On the program level, there were several central issues that most programs faced: 1) balancing service and learning needs, 2) educational continuity for trainees while mitigating risk exposure, 3) addressing unique physical and mental health needs spurred by the pandemic, as described by colleagues worldwide [9, 10]. Universal efforts such as joint curricular initiatives, leveraging virtual/online learning opportunities, and nimble rotation adjustments were key in maintaining educational continuity. However, when considering exposure mitigation and service vs. teaching balance, program/rotation specific changes were more effective. For example, in some wards, rounds were converted to virtual platforms where residents continued to lead them and follow up on non-patient facing clinical tasks while in-person rounds were limited to attendings.

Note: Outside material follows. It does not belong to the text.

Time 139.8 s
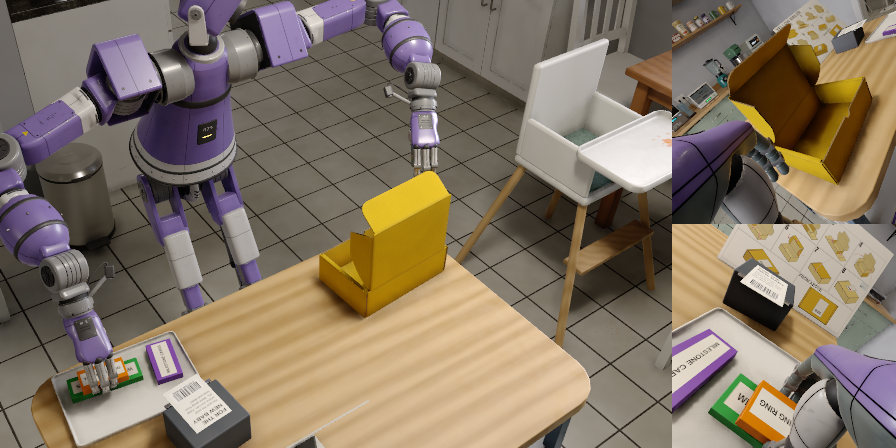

Though certainly there is no one-size-fits-all solution, there does seem to be a universal observation from our experience: the importance of consistent and frequent forums for convening. This is supported by recent literature where managing communication and maintaining a sense of community were identified as key components to the successful pandemic response of AMCs [14, 18, 20]. Connecting in person, even if virtually, was critical for both faculty and residents. With faculty, we used the GME committee meetings as the centralized venue for the exchange of ideas across programs and sharing of individual challenges. This served to foster a sense of shared purpose, identify areas for joint efforts, and provided an opportunity to learn from each other. For residents, program directors and the designated institutional official initiated regular group meetings with all residents. These meetings addressed concerns while providing important venues for residents to learn about organization and system level changes (for example, changes in national travel advisories). Anecdotally, residents reported that access to this information via in-person meetings with faculty and peers, even if not relevant to their day-to-day clinical duties, helped ease stress, improve connectedness, and provided a sense of shared experience.
The primary limitation of our framework is that it does not address issues raised by health systems faced with ethical concerns of trainee deployment in the pandemic workforce, [2‐5, 15] as this was not relevant in our context. However, other common ethical considerations such as the significant challenges around balancing service and education demands and issues of learning continuity in pandemic conditions are the focal points of the framework presented [9, 10, 13, 14]. The inability to assess the impact of these interventions on resident performance also presents a challenge. Such information may be best analyzed using modified formative and summative assessment frameworks and high stakes evaluation strategies such as in-training exam performance and board pass rates for cohorts affected by this pandemic. Additionally, we have not yet formally assessed resident satisfaction and perceptions during this time period; however, recent literature from medical trainees aligns with changes suggested by our model [14, 16].